We have addressed the question of efficacy of silicone gel creams in our rabbit ear animal model of hypertrophic scarring and have found the cream to be as effective as sheeting in multiple studies. All of our studies investigating the mechanism of silicone gel that we referred to earlier utilized silicone gel cream because of its ease of use.

Multiple well-done clinical studies have been done over the last 15 years that have confirmed efficacy of silicone gel. In Asian patients who are particularly high risk for hypertrophic scars , Chan [12] performed a randomized, double-blind controlled study in 50 Asian patients with a sternotomy wound following coronary bypass surgery or cardiac valvular surgery. They found that silicone gel significantly reduced multiple scar attributes including visual parameter pigmentation, vascularity, pliability, height, as well as symptoms of pain and itchiness compared with control wounds (p ≤ 0.02 for all). No treatment-related adverse effects were reported. To date, no comparison studies have directly compared the efficacy of sheeting to silicone gel cream. Due to the very thin film formed by silicone gel cream and the uncertainty of how effectively it remains in place when subjected to rubbing by clothing or movement, it is quite possible or even likely that sheeting might be more effective, but in practice this may be offset by the ease in 24 hours/day use.

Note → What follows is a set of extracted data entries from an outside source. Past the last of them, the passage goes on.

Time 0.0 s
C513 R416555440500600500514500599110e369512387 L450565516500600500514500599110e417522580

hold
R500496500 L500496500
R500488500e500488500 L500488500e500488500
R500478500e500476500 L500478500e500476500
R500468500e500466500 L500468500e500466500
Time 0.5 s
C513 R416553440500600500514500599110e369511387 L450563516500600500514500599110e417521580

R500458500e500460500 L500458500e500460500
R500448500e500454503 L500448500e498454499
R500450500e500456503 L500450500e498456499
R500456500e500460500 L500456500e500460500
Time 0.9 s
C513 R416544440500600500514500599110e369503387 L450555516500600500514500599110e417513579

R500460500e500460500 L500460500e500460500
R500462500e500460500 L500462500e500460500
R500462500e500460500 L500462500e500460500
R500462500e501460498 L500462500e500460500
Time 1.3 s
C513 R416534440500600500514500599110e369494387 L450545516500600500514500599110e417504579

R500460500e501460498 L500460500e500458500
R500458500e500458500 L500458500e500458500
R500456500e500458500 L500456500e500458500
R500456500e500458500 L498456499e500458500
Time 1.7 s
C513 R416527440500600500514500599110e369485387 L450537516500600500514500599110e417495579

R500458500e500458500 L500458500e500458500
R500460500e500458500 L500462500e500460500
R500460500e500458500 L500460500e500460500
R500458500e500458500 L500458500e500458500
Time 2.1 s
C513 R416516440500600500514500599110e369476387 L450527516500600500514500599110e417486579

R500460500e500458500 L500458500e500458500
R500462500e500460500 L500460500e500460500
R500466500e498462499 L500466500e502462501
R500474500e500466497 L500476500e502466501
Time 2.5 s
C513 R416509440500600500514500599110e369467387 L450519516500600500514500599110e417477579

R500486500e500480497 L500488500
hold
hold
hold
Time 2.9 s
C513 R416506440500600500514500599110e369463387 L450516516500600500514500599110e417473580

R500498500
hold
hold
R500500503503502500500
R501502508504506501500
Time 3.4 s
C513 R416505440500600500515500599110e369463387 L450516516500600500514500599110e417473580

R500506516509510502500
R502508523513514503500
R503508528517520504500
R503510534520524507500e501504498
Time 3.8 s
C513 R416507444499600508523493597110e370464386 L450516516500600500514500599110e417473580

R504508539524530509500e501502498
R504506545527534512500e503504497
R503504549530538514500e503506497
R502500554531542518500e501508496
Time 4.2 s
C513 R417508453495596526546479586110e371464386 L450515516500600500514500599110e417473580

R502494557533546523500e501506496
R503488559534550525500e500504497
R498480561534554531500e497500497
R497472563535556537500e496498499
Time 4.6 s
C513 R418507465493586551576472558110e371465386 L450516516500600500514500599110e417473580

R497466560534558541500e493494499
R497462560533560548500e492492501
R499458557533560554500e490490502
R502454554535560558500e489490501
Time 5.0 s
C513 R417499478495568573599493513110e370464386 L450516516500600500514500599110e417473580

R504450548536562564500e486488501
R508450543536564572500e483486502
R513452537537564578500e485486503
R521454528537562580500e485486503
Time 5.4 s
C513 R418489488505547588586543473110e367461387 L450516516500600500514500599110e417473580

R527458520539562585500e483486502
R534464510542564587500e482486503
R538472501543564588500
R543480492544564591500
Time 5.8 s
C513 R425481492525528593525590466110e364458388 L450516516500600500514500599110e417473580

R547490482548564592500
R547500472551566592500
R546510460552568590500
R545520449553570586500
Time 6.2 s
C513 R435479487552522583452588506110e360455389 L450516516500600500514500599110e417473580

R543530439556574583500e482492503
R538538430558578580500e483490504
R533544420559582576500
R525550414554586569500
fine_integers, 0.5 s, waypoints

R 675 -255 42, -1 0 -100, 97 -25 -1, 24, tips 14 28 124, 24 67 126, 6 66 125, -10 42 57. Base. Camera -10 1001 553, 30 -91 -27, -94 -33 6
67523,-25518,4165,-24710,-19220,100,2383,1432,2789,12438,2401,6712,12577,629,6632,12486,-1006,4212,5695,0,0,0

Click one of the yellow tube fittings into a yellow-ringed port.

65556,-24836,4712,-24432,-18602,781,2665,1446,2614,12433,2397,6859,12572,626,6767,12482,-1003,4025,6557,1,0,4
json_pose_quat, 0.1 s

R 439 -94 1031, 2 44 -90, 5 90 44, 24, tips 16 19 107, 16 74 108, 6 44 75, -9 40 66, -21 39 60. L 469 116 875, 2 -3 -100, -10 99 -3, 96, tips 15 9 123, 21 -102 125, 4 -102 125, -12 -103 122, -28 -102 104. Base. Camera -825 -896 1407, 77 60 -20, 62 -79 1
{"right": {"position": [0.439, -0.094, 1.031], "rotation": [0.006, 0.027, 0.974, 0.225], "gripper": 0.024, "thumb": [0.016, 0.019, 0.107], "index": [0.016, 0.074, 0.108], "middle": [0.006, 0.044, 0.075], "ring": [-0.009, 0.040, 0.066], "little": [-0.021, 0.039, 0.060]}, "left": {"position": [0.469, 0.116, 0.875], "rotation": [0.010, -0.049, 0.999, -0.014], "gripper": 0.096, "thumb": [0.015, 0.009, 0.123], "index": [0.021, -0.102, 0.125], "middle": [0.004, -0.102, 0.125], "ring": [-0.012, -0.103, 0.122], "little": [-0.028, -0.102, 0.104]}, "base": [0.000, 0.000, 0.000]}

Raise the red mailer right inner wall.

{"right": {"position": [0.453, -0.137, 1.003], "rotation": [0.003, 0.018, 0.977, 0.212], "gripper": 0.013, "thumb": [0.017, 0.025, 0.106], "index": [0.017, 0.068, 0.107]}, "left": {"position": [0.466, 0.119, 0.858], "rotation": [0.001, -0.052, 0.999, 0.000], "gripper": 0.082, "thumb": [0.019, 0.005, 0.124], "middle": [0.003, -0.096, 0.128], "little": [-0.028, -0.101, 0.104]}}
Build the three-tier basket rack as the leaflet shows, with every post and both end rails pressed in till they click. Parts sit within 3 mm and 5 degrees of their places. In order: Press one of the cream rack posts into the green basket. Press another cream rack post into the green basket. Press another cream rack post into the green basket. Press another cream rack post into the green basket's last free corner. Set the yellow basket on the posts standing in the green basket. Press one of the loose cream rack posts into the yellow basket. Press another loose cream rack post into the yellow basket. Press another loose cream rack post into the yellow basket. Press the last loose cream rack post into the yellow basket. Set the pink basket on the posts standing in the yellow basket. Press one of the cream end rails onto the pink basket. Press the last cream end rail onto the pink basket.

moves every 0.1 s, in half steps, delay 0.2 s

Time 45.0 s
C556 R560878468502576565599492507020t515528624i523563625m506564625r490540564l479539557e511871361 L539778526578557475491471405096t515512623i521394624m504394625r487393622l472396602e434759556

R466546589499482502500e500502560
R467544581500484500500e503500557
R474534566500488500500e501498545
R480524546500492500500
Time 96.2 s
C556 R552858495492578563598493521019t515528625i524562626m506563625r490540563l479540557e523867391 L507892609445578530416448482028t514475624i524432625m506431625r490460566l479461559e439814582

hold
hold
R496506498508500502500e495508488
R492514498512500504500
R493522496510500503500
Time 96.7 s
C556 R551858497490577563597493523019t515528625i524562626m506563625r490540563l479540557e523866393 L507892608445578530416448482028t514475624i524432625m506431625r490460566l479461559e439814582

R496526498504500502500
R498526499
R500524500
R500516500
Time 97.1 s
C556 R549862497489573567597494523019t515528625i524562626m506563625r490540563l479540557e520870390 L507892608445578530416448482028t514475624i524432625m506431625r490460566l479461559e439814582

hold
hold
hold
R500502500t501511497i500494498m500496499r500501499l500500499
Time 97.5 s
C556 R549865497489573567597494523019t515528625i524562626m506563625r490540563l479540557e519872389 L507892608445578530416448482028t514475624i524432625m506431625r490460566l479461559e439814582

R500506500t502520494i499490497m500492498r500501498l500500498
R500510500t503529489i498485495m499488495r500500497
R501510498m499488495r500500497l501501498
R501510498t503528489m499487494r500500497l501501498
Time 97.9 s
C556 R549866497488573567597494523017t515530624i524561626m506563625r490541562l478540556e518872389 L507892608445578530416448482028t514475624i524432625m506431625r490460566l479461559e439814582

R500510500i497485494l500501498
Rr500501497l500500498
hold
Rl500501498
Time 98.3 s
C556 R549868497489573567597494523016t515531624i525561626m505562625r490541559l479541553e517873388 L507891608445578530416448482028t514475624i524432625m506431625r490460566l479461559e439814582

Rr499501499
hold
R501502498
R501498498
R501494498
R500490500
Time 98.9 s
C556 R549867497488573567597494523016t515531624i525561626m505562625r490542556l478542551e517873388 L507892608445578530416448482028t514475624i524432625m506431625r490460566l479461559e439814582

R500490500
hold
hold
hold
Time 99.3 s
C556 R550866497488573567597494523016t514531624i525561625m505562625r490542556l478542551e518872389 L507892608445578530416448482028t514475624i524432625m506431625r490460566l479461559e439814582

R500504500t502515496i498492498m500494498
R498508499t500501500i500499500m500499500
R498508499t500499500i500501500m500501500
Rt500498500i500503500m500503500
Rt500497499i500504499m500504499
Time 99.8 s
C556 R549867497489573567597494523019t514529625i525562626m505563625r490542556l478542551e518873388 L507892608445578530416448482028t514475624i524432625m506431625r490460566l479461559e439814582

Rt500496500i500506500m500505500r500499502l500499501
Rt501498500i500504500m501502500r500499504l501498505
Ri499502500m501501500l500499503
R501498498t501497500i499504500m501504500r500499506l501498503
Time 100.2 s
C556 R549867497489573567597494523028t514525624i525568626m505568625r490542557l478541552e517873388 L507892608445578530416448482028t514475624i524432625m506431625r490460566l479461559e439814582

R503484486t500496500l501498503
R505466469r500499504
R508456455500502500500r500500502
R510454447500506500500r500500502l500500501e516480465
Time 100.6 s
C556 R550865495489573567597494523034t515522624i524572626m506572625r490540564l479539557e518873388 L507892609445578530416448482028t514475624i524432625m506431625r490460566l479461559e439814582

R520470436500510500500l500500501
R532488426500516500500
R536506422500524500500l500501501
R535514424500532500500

Recently a meta-analysis of all prospective randomized controlled trials as well as additional controlled studies between 1990 and 2014 found a total of 11 studies that qualified involving 864 patient scars in which the silicone gel was used to prevent scars. They found a highly positive result from silicone gel or silicone gel sheeting particularly in patients at high risk, but even when all patient were included, the results were statistically significant (p < 0.02) [13].

In summary, silicone gel sheeting has an almost 40-year history, with widespread clinical use for 20 years. Our laboratory and others have found a compelling mechanism based on the semiocclusive properties of silicone gel, which normalize transepidermal water loss in scars with a deficient stratum corneum barrier function, and via the Na channels ENaC and Nax regulated.